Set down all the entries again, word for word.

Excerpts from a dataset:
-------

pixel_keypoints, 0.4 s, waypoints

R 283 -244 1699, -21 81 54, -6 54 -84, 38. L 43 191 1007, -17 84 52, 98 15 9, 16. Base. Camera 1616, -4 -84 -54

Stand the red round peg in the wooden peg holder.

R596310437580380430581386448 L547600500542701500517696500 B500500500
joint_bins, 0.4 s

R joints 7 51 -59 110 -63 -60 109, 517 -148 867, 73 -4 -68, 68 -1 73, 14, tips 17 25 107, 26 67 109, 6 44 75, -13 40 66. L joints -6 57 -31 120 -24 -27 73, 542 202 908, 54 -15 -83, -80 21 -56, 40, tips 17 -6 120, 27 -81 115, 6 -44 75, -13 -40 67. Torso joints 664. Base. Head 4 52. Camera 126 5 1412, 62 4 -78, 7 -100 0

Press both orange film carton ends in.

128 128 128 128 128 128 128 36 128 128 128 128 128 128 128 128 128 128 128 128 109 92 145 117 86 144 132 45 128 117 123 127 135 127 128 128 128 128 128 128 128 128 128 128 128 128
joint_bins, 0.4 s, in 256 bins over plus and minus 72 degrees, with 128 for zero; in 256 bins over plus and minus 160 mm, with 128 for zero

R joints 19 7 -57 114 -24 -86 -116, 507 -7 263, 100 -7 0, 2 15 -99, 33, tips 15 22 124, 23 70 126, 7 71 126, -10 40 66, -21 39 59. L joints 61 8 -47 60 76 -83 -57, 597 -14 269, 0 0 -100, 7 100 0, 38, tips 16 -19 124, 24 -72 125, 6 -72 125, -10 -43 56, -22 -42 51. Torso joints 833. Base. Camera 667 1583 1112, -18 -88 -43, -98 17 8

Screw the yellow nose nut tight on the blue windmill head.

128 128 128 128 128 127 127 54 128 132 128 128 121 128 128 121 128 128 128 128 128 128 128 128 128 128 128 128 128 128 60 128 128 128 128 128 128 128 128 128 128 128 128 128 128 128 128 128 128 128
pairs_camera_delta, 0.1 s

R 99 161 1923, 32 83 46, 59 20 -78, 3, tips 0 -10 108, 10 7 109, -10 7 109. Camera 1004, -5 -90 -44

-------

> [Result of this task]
pixel_keypoints, 0.4 s, waypoints

R 283 -244 1699, -21 81 54, -6 54 -84, 38. L 43 191 1007, -17 84 52, 98 15 9, 16. Base. Camera 1616, -4 -84 -54

Stand the red round peg in the wooden peg holder.

R596310437580380430581386448 L547600500542701500517696500 B500500500
joint_bins, 0.4 s

R joints 7 51 -59 110 -63 -60 109, 517 -148 867, 73 -4 -68, 68 -1 73, 14, tips 17 25 107, 26 67 109, 6 44 75, -13 40 66. L joints -6 57 -31 120 -24 -27 73, 542 202 908, 54 -15 -83, -80 21 -56, 40, tips 17 -6 120, 27 -81 115, 6 -44 75, -13 -40 67. Torso joints 664. Base. Head 4 52. Camera 126 5 1412, 62 4 -78, 7 -100 0

Press both orange film carton ends in.

128 128 128 128 128 128 128 36 128 128 128 128 128 128 128 128 128 128 128 128 109 92 145 117 86 144 132 45 128 117 123 127 135 127 128 128 128 128 128 128 128 128 128 128 128 128
joint_bins, 0.4 s, in 256 bins over plus and minus 72 degrees, with 128 for zero; in 256 bins over plus and minus 160 mm, with 128 for zero

R joints 19 7 -57 114 -24 -86 -116, 507 -7 263, 100 -7 0, 2 15 -99, 33, tips 15 22 124, 23 70 126, 7 71 126, -10 40 66, -21 39 59. L joints 61 8 -47 60 76 -83 -57, 597 -14 269, 0 0 -100, 7 100 0, 38, tips 16 -19 124, 24 -72 125, 6 -72 125, -10 -43 56, -22 -42 51. Torso joints 833. Base. Camera 667 1583 1112, -18 -88 -43, -98 17 8

Screw the yellow nose nut tight on the blue windmill head.

128 128 128 128 128 127 127 54 128 132 128 128 121 128 128 121 128 128 128 128 128 128 128 128 128 128 128 128 128 128 60 128 128 128 128 128 128 128 128 128 128 128 128 128 128 128 128 128 128 128
pairs_camera_delta, 0.1 s

R 99 161 1923, 32 83 46, 59 20 -78, 3, tips 0 -10 108, 10 7 109, -10 7 109. Camera 1004, -5 -90 -44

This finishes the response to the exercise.